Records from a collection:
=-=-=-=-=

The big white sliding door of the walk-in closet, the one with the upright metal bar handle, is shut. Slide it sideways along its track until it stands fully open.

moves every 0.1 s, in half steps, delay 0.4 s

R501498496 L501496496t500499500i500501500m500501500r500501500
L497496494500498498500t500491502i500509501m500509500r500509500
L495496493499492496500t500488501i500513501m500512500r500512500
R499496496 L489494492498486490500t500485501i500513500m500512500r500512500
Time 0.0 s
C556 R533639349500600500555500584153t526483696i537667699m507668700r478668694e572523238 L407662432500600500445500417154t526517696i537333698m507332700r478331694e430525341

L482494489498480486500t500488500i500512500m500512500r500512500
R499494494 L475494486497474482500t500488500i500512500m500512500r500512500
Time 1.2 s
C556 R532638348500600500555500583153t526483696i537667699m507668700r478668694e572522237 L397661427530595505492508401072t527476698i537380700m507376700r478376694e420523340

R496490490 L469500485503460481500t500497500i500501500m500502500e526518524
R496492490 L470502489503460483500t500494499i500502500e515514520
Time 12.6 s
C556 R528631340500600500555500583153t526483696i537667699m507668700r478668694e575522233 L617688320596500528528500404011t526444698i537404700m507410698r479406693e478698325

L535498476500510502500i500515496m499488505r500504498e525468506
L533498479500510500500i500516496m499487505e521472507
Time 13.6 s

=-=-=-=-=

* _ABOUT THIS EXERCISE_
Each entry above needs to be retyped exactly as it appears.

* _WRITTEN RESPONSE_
The big white sliding door of the walk-in closet, the one with the upright metal bar handle, is shut. Slide it sideways along its track until it stands fully open.

moves every 0.1 s, in half steps, delay 0.4 s

R501498496 L501496496t500499500i500501500m500501500r500501500
L497496494500498498500t500491502i500509501m500509500r500509500
L495496493499492496500t500488501i500513501m500512500r500512500
R499496496 L489494492498486490500t500485501i500513500m500512500r500512500
Time 0.0 s
C556 R533639349500600500555500584153t526483696i537667699m507668700r478668694e572523238 L407662432500600500445500417154t526517696i537333698m507332700r478331694e430525341

L482494489498480486500t500488500i500512500m500512500r500512500
R499494494 L475494486497474482500t500488500i500512500m500512500r500512500
Time 1.2 s
C556 R532638348500600500555500583153t526483696i537667699m507668700r478668694e572522237 L397661427530595505492508401072t527476698i537380700m507376700r478376694e420523340

R496490490 L469500485503460481500t500497500i500501500m500502500e526518524
R496492490 L470502489503460483500t500494499i500502500e515514520
Time 12.6 s
C556 R528631340500600500555500583153t526483696i537667699m507668700r478668694e575522233 L617688320596500528528500404011t526444698i537404700m507410698r479406693e478698325

L535498476500510502500i500515496m499488505r500504498e525468506
L533498479500510500500i500516496m499487505e521472507
Time 13.6 s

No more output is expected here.